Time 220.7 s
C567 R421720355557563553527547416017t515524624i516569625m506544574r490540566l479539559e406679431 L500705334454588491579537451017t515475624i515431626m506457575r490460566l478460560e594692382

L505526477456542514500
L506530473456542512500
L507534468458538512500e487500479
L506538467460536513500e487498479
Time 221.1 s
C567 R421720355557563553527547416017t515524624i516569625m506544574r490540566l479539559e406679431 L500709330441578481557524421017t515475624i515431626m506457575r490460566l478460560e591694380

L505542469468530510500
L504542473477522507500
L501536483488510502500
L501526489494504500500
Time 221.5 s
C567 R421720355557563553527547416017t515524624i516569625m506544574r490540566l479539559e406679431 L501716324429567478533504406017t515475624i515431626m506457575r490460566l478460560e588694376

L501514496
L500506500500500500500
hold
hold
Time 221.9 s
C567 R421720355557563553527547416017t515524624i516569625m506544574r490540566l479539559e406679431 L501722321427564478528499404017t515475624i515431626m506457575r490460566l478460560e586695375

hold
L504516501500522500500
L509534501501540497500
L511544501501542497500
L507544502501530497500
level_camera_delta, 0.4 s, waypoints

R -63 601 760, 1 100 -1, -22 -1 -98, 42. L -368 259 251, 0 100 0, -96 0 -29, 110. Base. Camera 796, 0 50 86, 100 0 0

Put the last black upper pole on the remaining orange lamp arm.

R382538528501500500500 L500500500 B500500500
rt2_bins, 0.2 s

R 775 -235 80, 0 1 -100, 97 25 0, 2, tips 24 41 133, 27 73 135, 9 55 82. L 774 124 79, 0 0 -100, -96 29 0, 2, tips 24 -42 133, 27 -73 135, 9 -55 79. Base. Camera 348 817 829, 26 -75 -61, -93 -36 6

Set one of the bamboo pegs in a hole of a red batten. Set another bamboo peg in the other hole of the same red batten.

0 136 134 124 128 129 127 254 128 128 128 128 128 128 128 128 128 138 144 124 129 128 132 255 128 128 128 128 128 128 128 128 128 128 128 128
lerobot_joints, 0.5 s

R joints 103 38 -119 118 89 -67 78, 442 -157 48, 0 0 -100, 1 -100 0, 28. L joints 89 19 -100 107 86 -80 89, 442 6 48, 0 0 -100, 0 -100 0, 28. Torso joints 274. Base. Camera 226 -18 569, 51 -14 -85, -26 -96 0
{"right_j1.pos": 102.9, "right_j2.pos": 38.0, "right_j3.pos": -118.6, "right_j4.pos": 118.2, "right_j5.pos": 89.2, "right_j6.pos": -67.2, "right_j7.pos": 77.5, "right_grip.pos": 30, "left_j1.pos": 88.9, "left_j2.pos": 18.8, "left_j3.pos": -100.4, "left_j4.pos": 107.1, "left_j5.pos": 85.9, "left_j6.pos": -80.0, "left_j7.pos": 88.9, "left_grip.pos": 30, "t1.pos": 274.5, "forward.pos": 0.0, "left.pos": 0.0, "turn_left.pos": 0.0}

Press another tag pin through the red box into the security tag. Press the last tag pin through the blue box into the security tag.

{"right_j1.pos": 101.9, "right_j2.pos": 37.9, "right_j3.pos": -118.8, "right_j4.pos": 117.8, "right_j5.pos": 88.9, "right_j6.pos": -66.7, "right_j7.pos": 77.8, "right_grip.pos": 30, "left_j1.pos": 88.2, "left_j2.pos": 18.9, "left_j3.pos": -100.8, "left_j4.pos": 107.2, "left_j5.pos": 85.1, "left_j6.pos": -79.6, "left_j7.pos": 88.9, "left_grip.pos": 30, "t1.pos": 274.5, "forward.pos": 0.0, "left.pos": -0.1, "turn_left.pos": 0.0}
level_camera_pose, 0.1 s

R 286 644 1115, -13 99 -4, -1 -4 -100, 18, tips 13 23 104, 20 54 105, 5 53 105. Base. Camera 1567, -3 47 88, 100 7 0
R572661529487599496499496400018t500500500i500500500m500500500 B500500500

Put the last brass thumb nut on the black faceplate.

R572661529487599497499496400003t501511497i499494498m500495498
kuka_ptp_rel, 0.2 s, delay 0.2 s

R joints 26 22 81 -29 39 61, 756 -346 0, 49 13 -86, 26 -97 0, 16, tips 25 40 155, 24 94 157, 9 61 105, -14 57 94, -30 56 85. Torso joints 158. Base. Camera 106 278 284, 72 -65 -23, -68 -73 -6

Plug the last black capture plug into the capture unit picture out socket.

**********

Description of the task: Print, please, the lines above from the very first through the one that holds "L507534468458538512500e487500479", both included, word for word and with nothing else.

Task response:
Time 220.7 s
C567 R421720355557563553527547416017t515524624i516569625m506544574r490540566l479539559e406679431 L500705334454588491579537451017t515475624i515431626m506457575r490460566l478460560e594692382

L505526477456542514500
L506530473456542512500
L507534468458538512500e487500479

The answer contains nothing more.